The directors will be elected for one-year terms expiring at the next annual
meeting.  Our bylaws provide that our board shall consist of not less than
one or more than nine directors, as determined from time to time by board
resolution.  Our board has established the number of directors at six.

     Vote Required.  The six nominees receiving the highest number of votes
will be elected.  Votes withheld for a nominee will not be counted.  You get
one vote for each of your shares of common stock for each of the directorships.

     Nominations.  At the annual meeting, we will nominate the persons named
in this proxy statement as directors. Although we do not know of any reason
why one of these nominees might not be able to serve, our board of directors
will propose a substitute nominee if any nominee is unavailable for election.

     Shareholders also can nominate persons to be directors.  If you want to
nominate a person, you must make the nomination in person at the annual meeting
and the nominee must have agreed to serve if elected.

     General Information About the Nominees.  All of the nominees are currently
directors of ADDvantage.  Each has agreed to be named in this proxy statement
and to serve as director if elected.  The ages listed for the nominees are
as of January 28, 2003.

David E. Chymiak         Director since 1999

     David E. Chymiak, 57, has been the Chairman of our board since 1999.  He is
also the President and a director of our wholly owned subsidiary, TULSAT
Corporation, which he and Kenneth A. Chymiak acquired in 1985.

Kenneth A. Chymiak       Director since 1999

     Kenneth A. Chymiak, 56, has been our President and Chief Executive officer
since 1999.  He is also the Executive Vice President and a director of TULSAT
Corporation which he acquired with David E. Chymiak in 1985.

Freddie H. Gibson        Director since 1999

     Freddie H. Gibson, 55, has been the president and chairman of the board of
directors of Heat Transfer and Equipment, a manufacturer of shell and turbo heat
exchangers for oil and petroleum industries, since 1992.

                                  4



Stephen J. Tyde               Director since 1999

     Stephen J. Tyde, 55, was the founder, president and chief executive officer
of The Pump & Motor Works, Inc., an electric motor and turbo machinery
manufacturing company from 1991- 2001.  He was also the co-owner and chief
operating officer of P&MW Holdings, Inc during the same period.

Gary W. Young            Director since 1990

     Gary W. Young, 61, served as our Executive Vice President - Finance and
Administration from 1990-1999.  He is also the owner and president of Young
Ideas Inc., a financial consulting and investment company, he founded in
1987.

Randy L. Weideman        Director since 1999

     Randy L. Weideman, 46, founded Diamond W Investments, Inc. in 1985 and
has served as its president since that time.  We acquired Diamond W Investments,
Inc. in 1999 and changed its name to Lee CATV Corporation.
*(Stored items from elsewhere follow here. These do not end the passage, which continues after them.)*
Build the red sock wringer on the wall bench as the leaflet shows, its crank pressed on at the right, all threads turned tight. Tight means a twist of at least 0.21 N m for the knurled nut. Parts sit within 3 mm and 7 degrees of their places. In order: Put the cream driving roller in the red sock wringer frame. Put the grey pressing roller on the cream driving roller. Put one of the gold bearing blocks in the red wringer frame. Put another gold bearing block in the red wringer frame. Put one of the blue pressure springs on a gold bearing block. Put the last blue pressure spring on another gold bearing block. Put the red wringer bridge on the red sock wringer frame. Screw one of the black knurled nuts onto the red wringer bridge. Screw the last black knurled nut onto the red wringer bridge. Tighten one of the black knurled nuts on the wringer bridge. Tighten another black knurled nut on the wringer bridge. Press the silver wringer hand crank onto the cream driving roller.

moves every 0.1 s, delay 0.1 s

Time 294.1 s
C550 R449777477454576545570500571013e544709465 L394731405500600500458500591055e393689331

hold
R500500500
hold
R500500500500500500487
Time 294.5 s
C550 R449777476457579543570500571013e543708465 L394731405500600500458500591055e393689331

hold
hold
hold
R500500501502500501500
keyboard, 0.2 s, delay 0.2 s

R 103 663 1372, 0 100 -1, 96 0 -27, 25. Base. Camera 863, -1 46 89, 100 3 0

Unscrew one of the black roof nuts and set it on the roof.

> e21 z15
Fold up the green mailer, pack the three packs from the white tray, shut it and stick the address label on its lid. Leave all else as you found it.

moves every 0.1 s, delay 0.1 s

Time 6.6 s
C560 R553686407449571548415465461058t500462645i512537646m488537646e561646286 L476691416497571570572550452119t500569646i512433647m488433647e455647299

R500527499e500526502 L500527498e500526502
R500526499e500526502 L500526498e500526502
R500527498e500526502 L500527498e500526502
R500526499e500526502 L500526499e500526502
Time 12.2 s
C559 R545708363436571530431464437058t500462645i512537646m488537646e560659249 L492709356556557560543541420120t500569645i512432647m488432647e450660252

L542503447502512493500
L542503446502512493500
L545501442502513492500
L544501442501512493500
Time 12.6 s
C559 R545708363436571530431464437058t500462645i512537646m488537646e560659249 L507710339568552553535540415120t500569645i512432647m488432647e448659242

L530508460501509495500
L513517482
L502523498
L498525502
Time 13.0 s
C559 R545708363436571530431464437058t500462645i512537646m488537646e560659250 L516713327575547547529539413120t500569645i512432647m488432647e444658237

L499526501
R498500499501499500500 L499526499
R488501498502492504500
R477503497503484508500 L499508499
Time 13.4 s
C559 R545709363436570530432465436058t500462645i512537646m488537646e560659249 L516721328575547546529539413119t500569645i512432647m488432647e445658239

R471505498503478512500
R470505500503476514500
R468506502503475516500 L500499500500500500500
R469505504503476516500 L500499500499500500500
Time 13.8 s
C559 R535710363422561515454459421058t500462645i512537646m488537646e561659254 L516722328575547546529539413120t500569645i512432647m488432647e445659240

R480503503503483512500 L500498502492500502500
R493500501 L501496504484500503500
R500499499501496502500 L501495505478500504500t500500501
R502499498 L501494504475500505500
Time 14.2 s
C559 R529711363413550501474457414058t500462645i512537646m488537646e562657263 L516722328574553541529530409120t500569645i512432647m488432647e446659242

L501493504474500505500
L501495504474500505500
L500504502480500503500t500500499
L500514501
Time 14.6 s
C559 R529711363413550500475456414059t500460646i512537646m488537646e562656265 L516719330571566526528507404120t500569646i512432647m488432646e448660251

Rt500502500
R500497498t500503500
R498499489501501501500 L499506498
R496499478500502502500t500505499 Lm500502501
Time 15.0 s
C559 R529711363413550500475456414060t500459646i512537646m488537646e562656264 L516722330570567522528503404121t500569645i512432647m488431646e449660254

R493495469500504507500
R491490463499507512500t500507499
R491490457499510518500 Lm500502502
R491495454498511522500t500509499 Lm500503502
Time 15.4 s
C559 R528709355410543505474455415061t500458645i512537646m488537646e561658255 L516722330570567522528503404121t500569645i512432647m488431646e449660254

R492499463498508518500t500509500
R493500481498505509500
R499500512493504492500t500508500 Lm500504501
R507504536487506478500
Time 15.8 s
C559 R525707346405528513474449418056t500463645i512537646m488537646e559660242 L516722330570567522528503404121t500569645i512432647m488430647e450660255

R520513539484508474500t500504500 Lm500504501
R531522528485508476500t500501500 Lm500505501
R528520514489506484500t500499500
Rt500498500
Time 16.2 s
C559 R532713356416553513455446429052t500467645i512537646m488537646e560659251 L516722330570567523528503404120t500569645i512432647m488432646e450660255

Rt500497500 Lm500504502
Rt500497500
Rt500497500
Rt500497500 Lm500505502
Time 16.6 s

      Committees  of the Board.  The board of directors  has two principal
committees.  The following chart describes the function and membership of
each committee and the number of times  it  met  during our fiscal year ended
September  30, 2002:

                 Audit Committee - 1 Meeting

Functions                                                          Members

-    Reviews qualifications of our independent auditors and     Gary W. Young
makes recommendations to our board about our independent
auditors                                                        Freddie H.Gibson

-    Reviews scope and results of audits with independent       Stephen J. Tyde
auditors, compliance with any of our written policies
and procedures and the adequacy of our system of internal
accounting and controls

-    Oversees quarterly reporting

-    Performs the other functions listed in the Charter of
the Audit Committee which is Attachment I to this proxy
statement.

Report of the Audit Committee

     The Audit Committee of our board of directors is comprised of three
directors who are not officers of the Company.  Under currently applicable
rules, all members are "independent" as defined under The Nasdaq Stock Market
listing standards.  The Audit Committee reviews our financial reporting process
on behalf of the board of directors.  Management has the primary
responsibility for the financial statements and the reporting process,
including the system of internal controls.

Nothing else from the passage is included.